The United States military is downplaying news of the deployment of a contingent of American soldiers to Somalia’s capital earlier this month, saying the troops have a logistical training role, not a combat role.

General Thomas Waldhauser, Commander of US Africa Command (AFRICOM), told journalists on a conference call on Thursday that the deployment was “routine” and part of a long-planned training operation.

“The troops sent to Somalia are actually logisticians who are spending time, what we call institution-building, training Somali National Army Forces on how to establish a logistical pipeline to ensure there are parts, to ensure operations are in fact supplied properly,” he said.

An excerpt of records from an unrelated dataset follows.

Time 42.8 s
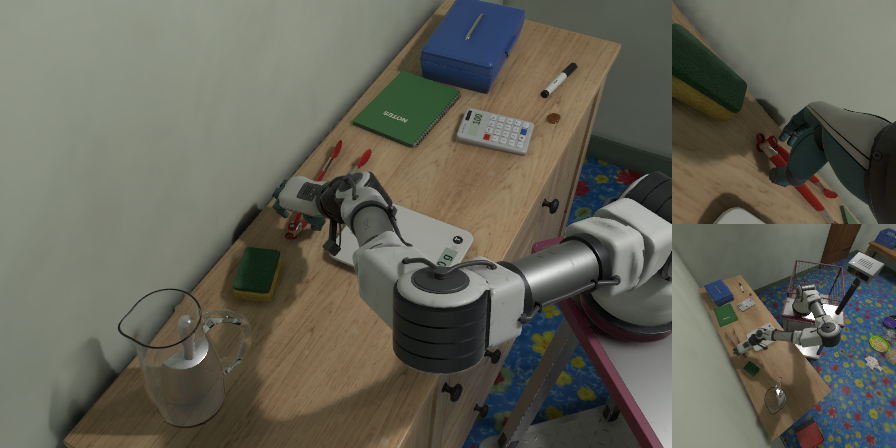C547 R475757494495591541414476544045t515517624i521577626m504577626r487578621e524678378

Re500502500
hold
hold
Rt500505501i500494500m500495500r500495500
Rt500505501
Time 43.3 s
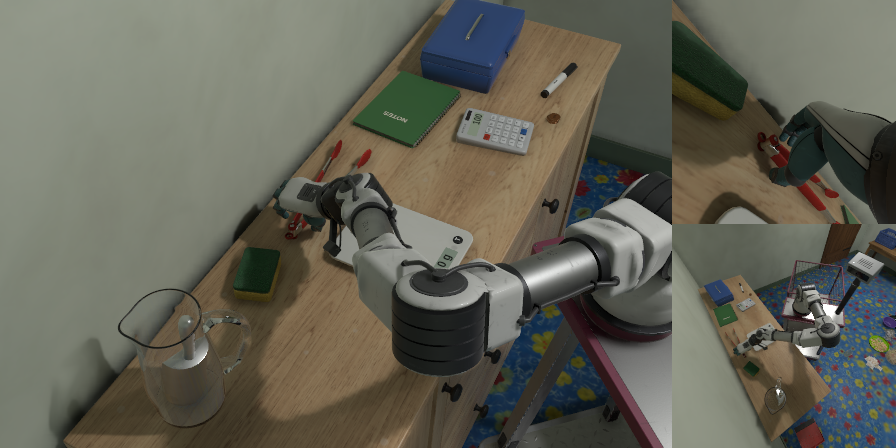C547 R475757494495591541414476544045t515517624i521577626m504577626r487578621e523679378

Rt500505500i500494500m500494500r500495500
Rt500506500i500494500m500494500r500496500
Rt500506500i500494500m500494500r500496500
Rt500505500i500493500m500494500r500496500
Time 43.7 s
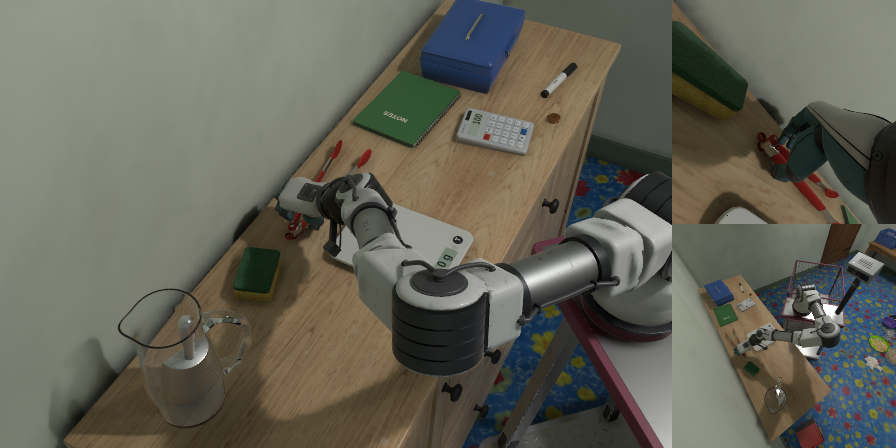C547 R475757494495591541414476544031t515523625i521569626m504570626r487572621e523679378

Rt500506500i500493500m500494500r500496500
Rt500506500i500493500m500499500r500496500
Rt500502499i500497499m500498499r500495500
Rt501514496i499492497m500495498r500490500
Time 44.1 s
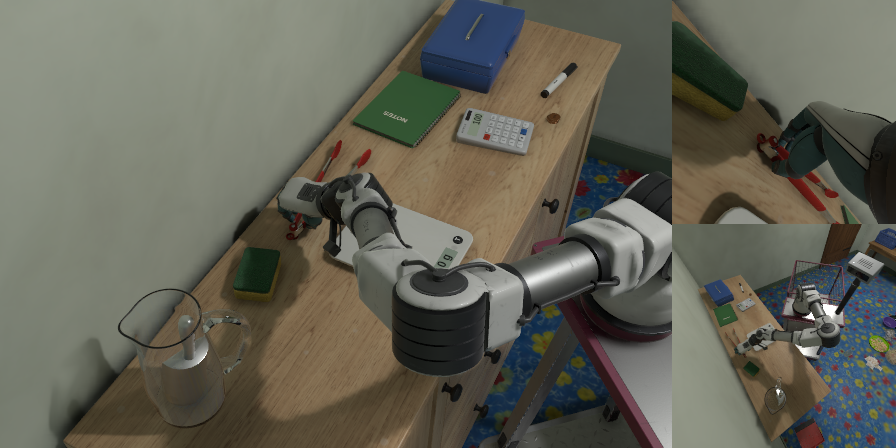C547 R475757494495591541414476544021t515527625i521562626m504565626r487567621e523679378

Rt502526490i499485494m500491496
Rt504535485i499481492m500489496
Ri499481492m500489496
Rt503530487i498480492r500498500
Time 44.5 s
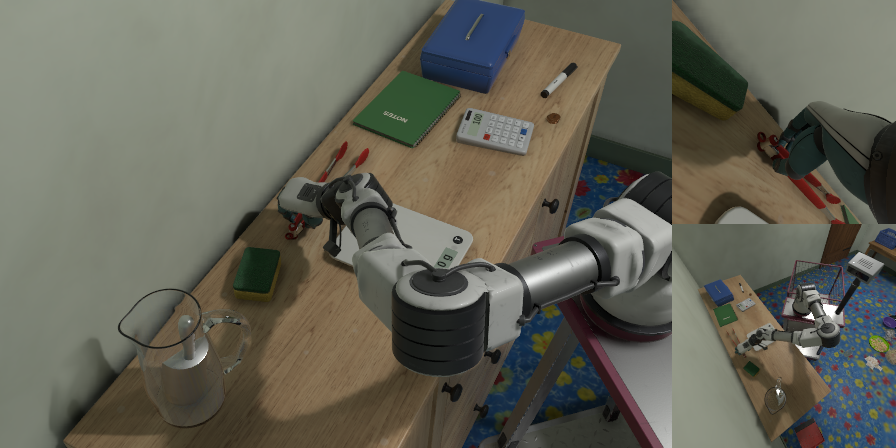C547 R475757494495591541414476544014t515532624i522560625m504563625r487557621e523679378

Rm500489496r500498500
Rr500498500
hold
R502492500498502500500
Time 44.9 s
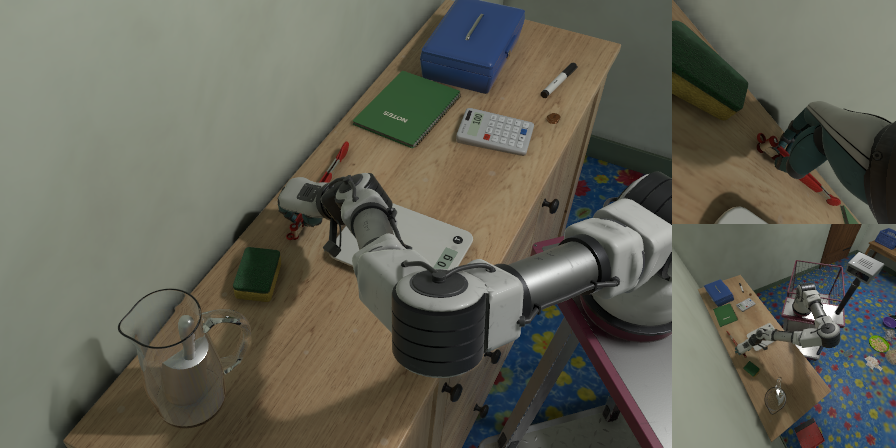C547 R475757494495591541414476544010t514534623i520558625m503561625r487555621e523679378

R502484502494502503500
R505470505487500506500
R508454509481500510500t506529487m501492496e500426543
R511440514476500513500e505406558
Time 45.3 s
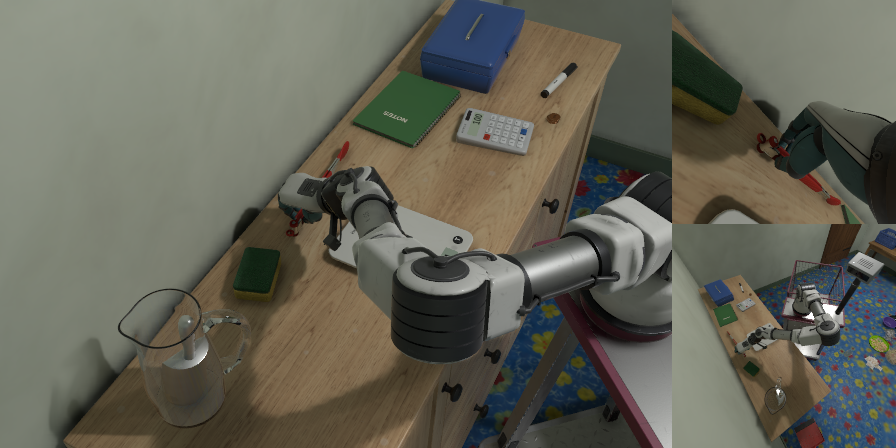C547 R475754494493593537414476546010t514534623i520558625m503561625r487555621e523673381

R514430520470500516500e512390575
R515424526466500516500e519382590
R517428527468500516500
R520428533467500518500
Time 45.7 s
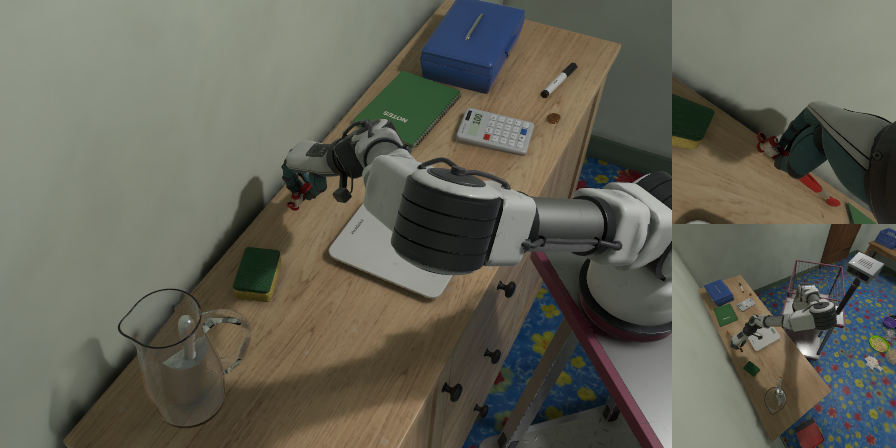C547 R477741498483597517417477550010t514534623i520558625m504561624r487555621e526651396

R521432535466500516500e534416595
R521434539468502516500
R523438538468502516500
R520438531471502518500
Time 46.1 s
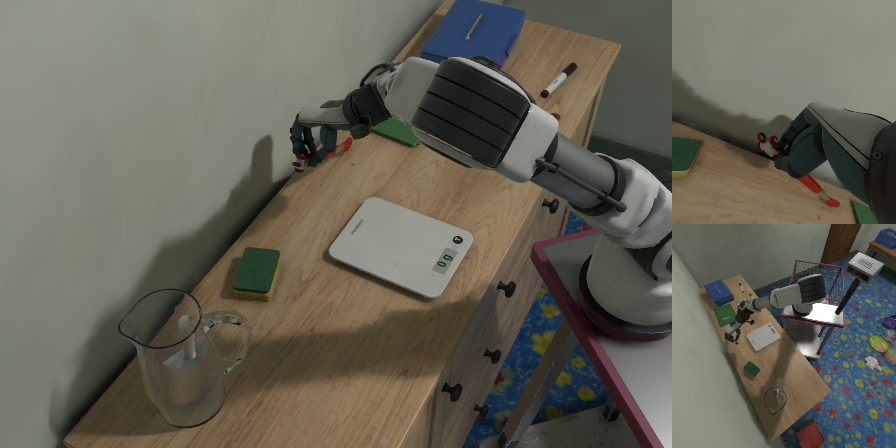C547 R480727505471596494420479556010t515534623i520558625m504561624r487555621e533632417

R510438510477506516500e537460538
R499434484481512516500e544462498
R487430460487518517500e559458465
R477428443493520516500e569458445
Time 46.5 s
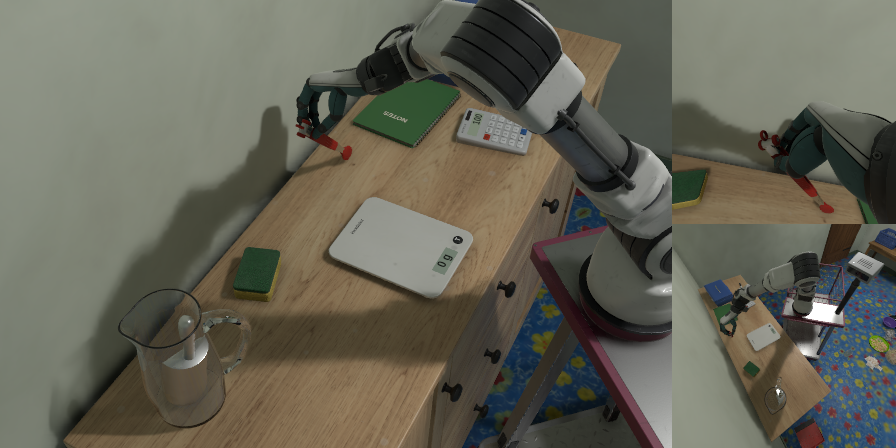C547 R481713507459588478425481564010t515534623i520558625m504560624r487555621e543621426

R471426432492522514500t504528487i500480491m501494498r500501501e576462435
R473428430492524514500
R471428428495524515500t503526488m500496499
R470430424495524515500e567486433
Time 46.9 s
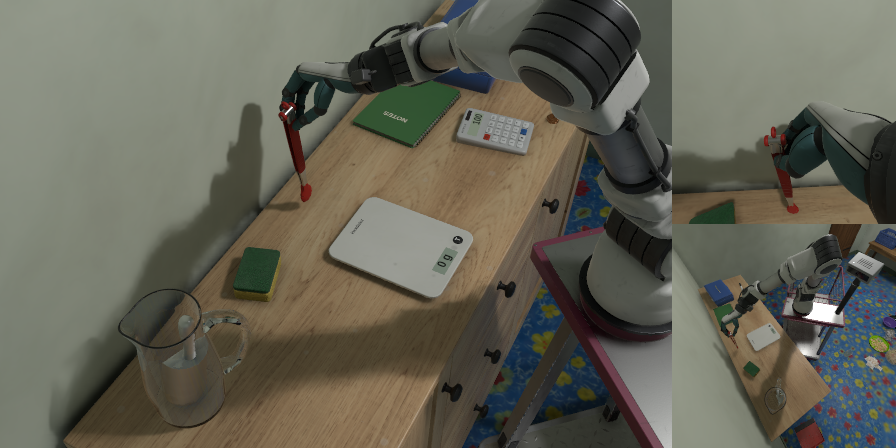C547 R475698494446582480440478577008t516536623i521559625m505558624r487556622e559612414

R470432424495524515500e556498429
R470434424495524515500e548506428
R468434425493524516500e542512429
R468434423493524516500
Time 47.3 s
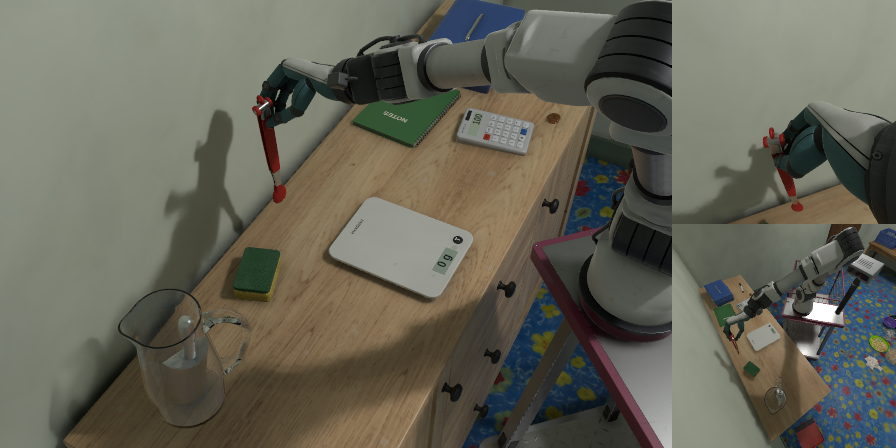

Waldhauser added, “This is part of a routine deployment that has been really in the works for quite some time… These are logisticians that are helping various organizations and the Somalian National Army become better at how to supply, how to account for equipment and so forth.”

The US commander also emphasized that the deployment was part of a broader international effort to grow the Somali National Army, not a standalone operation. “Turkey, UAE, EU, US, (and) AMISOM are all training forces in there. So it’s a combined effort,” said Waldhauser. “It’s a combined effort to get the numbers that are necessary so the Somalian National Army can take over security on their own.”

However, another US military official told Voice of America recently that there are additionally about 50 American counterterrorism advisers already in Somalia, whose role goes beyond logistics.

Charles Chuck Prichard, a spokesman for US Africa Command, said that the deployment of the additional logistics troops – “a few dozen” from the 101st Airborne Division – came at the request of the Somali national government.

In the meantime, Ambassador Francisco Madeira, the African Union envoy who heads the AU Mission in Somalia (AMISOM), reiterated plans to withdraw international forces from Somalia starting next year.

“It is our plan to start the draw-down come 2018. The reason being that we were not, as General Waldhauser said, we were not intending to stay there forever. Somalia is for the Somalis. We, like all other Africans, we have our own countries. We are in solidarity with the Somali people, we need to support Somali people. We have interests to have a stable Somalia,” said the envoy.

“But surely, the Somalis, the country can only be best defended by the Somalis themselves, who understand better their dynamics, their reality and their priorities and their objectives. So we will have to leave sometime,” Madeira added, reemphasizing the date of 2018 as the start of the withdrawal.